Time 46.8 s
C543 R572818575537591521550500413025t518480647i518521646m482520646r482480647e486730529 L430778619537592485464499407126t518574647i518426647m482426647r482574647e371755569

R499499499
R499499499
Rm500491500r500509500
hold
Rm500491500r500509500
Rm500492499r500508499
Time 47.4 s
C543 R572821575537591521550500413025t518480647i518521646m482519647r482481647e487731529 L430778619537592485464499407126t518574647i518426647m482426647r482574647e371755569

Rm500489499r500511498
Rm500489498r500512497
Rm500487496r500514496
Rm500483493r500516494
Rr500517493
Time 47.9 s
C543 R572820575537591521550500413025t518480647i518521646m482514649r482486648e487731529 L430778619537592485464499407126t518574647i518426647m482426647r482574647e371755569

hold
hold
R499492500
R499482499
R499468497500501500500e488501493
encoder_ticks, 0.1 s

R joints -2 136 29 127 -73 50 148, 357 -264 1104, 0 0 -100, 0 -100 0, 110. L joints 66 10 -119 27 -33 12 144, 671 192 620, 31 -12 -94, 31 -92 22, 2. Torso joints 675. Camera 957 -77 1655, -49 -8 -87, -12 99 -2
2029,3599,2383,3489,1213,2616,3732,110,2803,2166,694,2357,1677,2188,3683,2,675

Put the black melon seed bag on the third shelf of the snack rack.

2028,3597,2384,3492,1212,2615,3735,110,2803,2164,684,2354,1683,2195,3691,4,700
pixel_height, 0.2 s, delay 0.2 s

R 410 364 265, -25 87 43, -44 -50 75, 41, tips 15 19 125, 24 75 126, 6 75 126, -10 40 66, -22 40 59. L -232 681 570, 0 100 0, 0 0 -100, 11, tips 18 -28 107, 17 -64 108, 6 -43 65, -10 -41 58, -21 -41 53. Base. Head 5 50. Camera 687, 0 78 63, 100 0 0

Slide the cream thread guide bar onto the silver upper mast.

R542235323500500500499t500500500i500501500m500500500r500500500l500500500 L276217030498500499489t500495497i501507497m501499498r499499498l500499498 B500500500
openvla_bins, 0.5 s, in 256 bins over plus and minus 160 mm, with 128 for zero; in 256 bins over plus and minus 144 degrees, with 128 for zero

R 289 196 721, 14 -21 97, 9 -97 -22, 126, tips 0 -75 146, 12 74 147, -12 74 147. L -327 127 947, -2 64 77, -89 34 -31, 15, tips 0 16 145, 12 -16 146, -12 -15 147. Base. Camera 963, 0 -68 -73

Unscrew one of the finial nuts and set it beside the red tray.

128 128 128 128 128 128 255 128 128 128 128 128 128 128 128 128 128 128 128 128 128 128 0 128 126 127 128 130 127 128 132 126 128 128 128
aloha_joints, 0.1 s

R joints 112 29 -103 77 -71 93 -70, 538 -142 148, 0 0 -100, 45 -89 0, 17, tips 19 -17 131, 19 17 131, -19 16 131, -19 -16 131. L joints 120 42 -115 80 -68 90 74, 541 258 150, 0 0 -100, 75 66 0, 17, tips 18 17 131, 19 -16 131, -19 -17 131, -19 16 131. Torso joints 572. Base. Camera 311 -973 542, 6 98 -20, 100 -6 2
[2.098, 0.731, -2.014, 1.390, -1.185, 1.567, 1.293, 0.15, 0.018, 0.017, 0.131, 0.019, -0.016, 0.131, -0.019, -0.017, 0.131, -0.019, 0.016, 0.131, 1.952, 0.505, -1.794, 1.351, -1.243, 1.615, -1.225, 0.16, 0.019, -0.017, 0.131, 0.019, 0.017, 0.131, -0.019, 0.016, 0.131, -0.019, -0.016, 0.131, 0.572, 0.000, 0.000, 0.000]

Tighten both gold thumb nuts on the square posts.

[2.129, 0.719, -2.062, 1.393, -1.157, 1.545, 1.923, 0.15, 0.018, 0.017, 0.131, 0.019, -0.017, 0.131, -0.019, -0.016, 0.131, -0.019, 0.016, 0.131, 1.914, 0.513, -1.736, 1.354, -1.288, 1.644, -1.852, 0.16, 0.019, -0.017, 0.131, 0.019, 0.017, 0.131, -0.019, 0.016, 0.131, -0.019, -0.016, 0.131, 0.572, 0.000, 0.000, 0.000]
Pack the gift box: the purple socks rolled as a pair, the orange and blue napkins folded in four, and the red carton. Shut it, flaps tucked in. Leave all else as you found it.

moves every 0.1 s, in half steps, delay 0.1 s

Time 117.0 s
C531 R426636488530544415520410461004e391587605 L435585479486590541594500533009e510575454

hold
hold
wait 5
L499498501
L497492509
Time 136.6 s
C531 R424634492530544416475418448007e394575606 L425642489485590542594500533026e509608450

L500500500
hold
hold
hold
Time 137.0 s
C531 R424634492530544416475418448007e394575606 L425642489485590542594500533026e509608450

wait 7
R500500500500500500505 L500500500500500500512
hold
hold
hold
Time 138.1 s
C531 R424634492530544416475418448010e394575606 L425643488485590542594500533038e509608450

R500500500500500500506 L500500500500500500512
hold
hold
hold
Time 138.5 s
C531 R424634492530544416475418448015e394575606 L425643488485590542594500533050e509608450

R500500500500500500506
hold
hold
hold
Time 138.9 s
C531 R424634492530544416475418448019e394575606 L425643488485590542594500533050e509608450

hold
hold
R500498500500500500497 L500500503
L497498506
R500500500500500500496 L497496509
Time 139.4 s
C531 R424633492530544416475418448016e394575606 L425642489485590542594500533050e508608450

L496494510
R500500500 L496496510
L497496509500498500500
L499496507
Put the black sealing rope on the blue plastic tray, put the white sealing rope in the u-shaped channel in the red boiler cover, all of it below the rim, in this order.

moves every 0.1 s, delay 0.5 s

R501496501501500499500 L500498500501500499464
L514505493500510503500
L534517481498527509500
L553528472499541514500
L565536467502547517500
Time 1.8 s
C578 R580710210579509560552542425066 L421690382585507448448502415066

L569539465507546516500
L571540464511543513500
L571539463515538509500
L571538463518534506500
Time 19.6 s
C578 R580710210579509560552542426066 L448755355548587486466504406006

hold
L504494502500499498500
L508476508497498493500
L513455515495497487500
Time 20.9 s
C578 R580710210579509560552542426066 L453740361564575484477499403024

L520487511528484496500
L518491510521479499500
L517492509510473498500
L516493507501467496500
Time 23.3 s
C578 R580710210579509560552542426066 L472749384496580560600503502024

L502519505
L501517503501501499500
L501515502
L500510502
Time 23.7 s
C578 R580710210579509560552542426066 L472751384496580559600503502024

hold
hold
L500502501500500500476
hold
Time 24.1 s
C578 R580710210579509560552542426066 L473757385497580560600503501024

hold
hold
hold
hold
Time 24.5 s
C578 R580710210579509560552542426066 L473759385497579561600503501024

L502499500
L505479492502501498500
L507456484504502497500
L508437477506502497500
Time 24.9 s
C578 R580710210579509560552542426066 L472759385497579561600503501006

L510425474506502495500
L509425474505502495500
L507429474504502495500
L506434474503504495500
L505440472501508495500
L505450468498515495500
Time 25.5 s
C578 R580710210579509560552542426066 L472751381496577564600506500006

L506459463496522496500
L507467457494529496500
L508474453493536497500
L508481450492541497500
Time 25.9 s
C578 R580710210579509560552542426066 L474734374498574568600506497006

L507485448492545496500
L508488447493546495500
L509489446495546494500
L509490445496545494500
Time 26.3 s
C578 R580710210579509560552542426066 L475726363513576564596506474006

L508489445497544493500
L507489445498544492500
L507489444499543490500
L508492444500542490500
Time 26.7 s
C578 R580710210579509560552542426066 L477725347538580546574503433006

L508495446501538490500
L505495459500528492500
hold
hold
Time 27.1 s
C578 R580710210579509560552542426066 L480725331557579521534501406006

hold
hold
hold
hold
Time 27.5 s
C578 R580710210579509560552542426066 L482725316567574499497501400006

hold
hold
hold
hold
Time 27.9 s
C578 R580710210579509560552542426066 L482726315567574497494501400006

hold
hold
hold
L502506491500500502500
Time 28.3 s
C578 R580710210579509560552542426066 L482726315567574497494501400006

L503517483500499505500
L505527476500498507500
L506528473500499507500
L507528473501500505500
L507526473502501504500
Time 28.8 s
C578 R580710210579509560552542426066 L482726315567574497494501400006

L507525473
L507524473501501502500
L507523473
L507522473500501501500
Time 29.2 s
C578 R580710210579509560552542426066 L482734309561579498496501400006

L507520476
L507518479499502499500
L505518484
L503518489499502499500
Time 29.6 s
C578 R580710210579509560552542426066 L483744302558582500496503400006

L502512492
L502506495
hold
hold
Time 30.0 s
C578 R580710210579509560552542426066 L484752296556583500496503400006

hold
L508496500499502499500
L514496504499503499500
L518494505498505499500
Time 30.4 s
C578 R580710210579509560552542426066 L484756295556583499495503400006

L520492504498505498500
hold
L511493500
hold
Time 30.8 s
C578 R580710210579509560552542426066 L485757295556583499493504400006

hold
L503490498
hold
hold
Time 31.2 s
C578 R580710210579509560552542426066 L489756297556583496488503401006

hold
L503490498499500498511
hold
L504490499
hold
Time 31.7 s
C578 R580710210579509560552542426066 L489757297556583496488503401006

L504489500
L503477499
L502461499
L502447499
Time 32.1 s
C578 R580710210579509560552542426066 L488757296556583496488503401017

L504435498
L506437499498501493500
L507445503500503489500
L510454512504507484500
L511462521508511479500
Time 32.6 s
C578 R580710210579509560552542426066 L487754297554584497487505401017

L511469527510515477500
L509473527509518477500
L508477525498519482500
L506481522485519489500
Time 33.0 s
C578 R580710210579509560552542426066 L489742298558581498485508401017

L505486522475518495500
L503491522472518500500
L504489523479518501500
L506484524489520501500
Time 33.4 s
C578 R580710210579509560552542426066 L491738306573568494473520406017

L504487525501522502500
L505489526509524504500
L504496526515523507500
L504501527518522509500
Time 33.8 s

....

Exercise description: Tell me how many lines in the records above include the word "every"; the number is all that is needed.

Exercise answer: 2